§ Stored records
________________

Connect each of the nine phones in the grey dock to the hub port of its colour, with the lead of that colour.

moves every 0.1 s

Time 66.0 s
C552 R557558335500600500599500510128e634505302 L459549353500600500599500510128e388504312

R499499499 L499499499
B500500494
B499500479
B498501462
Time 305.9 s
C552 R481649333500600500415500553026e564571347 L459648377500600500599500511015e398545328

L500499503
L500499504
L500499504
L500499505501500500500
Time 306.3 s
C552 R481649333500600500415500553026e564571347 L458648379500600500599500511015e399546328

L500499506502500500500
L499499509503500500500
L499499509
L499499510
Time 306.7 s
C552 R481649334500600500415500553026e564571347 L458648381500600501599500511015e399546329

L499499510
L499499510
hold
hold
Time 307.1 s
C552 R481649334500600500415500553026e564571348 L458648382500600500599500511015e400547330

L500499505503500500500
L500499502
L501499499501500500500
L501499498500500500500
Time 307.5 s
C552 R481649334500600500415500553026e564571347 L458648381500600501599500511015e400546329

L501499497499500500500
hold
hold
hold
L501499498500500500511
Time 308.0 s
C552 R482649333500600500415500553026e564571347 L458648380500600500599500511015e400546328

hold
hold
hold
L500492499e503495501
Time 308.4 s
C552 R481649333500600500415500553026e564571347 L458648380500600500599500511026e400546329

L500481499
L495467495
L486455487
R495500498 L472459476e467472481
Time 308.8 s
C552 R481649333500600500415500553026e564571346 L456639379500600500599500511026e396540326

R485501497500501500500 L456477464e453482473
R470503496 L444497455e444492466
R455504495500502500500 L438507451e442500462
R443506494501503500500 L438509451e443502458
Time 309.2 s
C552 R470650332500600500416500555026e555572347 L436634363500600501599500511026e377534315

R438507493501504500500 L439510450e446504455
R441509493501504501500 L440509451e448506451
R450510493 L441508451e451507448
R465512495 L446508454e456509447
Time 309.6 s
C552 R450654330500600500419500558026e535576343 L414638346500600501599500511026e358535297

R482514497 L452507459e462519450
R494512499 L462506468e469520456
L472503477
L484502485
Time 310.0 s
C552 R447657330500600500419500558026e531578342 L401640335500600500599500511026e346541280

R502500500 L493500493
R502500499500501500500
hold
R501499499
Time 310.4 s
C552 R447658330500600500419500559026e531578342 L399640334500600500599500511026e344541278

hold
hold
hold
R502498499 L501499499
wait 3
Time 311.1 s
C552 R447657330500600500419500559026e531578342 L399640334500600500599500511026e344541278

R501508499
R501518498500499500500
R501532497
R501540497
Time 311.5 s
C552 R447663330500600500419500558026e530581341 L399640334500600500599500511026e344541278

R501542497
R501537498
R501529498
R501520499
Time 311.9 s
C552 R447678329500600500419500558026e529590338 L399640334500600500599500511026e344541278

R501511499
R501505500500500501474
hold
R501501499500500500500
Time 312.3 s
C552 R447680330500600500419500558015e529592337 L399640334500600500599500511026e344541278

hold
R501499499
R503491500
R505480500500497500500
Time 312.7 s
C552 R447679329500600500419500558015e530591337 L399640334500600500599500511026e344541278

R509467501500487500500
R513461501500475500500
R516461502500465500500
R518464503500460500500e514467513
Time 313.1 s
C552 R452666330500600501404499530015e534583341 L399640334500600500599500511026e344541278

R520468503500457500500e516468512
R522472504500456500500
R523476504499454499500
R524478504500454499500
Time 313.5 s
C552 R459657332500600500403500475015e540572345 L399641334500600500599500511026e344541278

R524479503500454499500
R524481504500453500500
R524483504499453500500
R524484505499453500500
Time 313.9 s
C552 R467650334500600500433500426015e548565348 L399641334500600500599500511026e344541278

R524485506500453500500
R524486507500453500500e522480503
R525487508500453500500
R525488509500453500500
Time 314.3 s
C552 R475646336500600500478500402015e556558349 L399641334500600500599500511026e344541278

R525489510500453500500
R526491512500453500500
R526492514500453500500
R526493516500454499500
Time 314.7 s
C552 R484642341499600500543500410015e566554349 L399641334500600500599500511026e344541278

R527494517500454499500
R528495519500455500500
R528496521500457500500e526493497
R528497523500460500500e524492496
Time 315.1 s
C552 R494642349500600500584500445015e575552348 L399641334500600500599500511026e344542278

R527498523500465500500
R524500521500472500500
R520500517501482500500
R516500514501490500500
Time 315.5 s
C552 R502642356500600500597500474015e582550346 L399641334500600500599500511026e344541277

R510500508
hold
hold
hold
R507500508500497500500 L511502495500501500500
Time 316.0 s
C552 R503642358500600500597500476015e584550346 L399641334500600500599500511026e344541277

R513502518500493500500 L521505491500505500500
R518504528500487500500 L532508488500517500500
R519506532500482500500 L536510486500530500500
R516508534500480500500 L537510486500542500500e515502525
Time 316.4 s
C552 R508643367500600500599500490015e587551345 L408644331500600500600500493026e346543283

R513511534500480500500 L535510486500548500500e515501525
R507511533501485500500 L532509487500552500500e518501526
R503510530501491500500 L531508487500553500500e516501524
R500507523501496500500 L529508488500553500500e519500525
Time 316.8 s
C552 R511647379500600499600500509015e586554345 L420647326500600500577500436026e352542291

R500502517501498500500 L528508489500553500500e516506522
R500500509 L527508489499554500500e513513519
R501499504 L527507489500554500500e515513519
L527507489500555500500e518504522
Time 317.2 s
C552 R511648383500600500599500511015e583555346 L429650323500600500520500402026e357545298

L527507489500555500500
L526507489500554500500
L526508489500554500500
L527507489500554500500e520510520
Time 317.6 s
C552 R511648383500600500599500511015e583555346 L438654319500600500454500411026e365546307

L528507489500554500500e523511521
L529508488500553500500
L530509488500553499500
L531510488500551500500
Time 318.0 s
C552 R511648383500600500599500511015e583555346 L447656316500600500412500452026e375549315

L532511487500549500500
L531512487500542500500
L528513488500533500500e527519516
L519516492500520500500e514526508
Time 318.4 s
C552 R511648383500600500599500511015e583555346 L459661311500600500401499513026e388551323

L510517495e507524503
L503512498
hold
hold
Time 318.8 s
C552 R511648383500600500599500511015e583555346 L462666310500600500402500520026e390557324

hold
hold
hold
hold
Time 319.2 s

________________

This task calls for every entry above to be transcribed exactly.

Connect each of the nine phones in the grey dock to the hub port of its colour, with the lead of that colour.

moves every 0.1 s

Time 66.0 s
C552 R557558335500600500599500510128e634505302 L459549353500600500599500510128e388504312

R499499499 L499499499
B500500494
B499500479
B498501462
Time 305.9 s
C552 R481649333500600500415500553026e564571347 L459648377500600500599500511015e398545328

L500499503
L500499504
L500499504
L500499505501500500500
Time 306.3 s
C552 R481649333500600500415500553026e564571347 L458648379500600500599500511015e399546328

L500499506502500500500
L499499509503500500500
L499499509
L499499510
Time 306.7 s
C552 R481649334500600500415500553026e564571347 L458648381500600501599500511015e399546329

L499499510
L499499510
hold
hold
Time 307.1 s
C552 R481649334500600500415500553026e564571348 L458648382500600500599500511015e400547330

L500499505503500500500
L500499502
L501499499501500500500
L501499498500500500500
Time 307.5 s
C552 R481649334500600500415500553026e564571347 L458648381500600501599500511015e400546329

L501499497499500500500
hold
hold
hold
L501499498500500500511
Time 308.0 s
C552 R482649333500600500415500553026e564571347 L458648380500600500599500511015e400546328

hold
hold
hold
L500492499e503495501
Time 308.4 s
C552 R481649333500600500415500553026e564571347 L458648380500600500599500511026e400546329

L500481499
L495467495
L486455487
R495500498 L472459476e467472481
Time 308.8 s
C552 R481649333500600500415500553026e564571346 L456639379500600500599500511026e396540326

R485501497500501500500 L456477464e453482473
R470503496 L444497455e444492466
R455504495500502500500 L438507451e442500462
R443506494501503500500 L438509451e443502458
Time 309.2 s
C552 R470650332500600500416500555026e555572347 L436634363500600501599500511026e377534315

R438507493501504500500 L439510450e446504455
R441509493501504501500 L440509451e448506451
R450510493 L441508451e451507448
R465512495 L446508454e456509447
Time 309.6 s
C552 R450654330500600500419500558026e535576343 L414638346500600501599500511026e358535297

R482514497 L452507459e462519450
R494512499 L462506468e469520456
L472503477
L484502485
Time 310.0 s
C552 R447657330500600500419500558026e531578342 L401640335500600500599500511026e346541280

R502500500 L493500493
R502500499500501500500
hold
R501499499
Time 310.4 s
C552 R447658330500600500419500559026e531578342 L399640334500600500599500511026e344541278

hold
hold
hold
R502498499 L501499499
wait 3
Time 311.1 s
C552 R447657330500600500419500559026e531578342 L399640334500600500599500511026e344541278

R501508499
R501518498500499500500
R501532497
R501540497
Time 311.5 s
C552 R447663330500600500419500558026e530581341 L399640334500600500599500511026e344541278

R501542497
R501537498
R501529498
R501520499
Time 311.9 s
C552 R447678329500600500419500558026e529590338 L399640334500600500599500511026e344541278

R501511499
R501505500500500501474
hold
R501501499500500500500
Time 312.3 s
C552 R447680330500600500419500558015e529592337 L399640334500600500599500511026e344541278

hold
R501499499
R503491500
R505480500500497500500
Time 312.7 s
C552 R447679329500600500419500558015e530591337 L399640334500600500599500511026e344541278

R509467501500487500500
R513461501500475500500
R516461502500465500500
R518464503500460500500e514467513
Time 313.1 s
C552 R452666330500600501404499530015e534583341 L399640334500600500599500511026e344541278

R520468503500457500500e516468512
R522472504500456500500
R523476504499454499500
R524478504500454499500
Time 313.5 s
C552 R459657332500600500403500475015e540572345 L399641334500600500599500511026e344541278

R524479503500454499500
R524481504500453500500
R524483504499453500500
R524484505499453500500
Time 313.9 s
C552 R467650334500600500433500426015e548565348 L399641334500600500599500511026e344541278

R524485506500453500500
R524486507500453500500e522480503
R525487508500453500500
R525488509500453500500
Time 314.3 s
C552 R475646336500600500478500402015e556558349 L399641334500600500599500511026e344541278

R525489510500453500500
R526491512500453500500
R526492514500453500500
R526493516500454499500
Time 314.7 s
C552 R484642341499600500543500410015e566554349 L399641334500600500599500511026e344541278

R527494517500454499500
R528495519500455500500
R528496521500457500500e526493497
R528497523500460500500e524492496
Time 315.1 s
C552 R494642349500600500584500445015e575552348 L399641334500600500599500511026e344542278

R527498523500465500500
R524500521500472500500
R520500517501482500500
R516500514501490500500
Time 315.5 s
C552 R502642356500600500597500474015e582550346 L399641334500600500599500511026e344541277

R510500508
hold
hold
hold
R507500508500497500500 L511502495500501500500
Time 316.0 s
C552 R503642358500600500597500476015e584550346 L399641334500600500599500511026e344541277

R513502518500493500500 L521505491500505500500
R518504528500487500500 L532508488500517500500
R519506532500482500500 L536510486500530500500
R516508534500480500500 L537510486500542500500e515502525
Time 316.4 s
C552 R508643367500600500599500490015e587551345 L408644331500600500600500493026e346543283

R513511534500480500500 L535510486500548500500e515501525
R507511533501485500500 L532509487500552500500e518501526
R503510530501491500500 L531508487500553500500e516501524
R500507523501496500500 L529508488500553500500e519500525
Time 316.8 s
C552 R511647379500600499600500509015e586554345 L420647326500600500577500436026e352542291

R500502517501498500500 L528508489500553500500e516506522
R500500509 L527508489499554500500e513513519
R501499504 L527507489500554500500e515513519
L527507489500555500500e518504522
Time 317.2 s
C552 R511648383500600500599500511015e583555346 L429650323500600500520500402026e357545298

L527507489500555500500
L526507489500554500500
L526508489500554500500
L527507489500554500500e520510520
Time 317.6 s
C552 R511648383500600500599500511015e583555346 L438654319500600500454500411026e365546307

L528507489500554500500e523511521
L529508488500553500500
L530509488500553499500
L531510488500551500500
Time 318.0 s
C552 R511648383500600500599500511015e583555346 L447656316500600500412500452026e375549315

L532511487500549500500
L531512487500542500500
L528513488500533500500e527519516
L519516492500520500500e514526508
Time 318.4 s
C552 R511648383500600500599500511015e583555346 L459661311500600500401499513026e388551323

L510517495e507524503
L503512498
hold
hold
Time 318.8 s
C552 R511648383500600500599500511015e583555346 L462666310500600500402500520026e390557324

hold
hold
hold
hold
Time 319.2 s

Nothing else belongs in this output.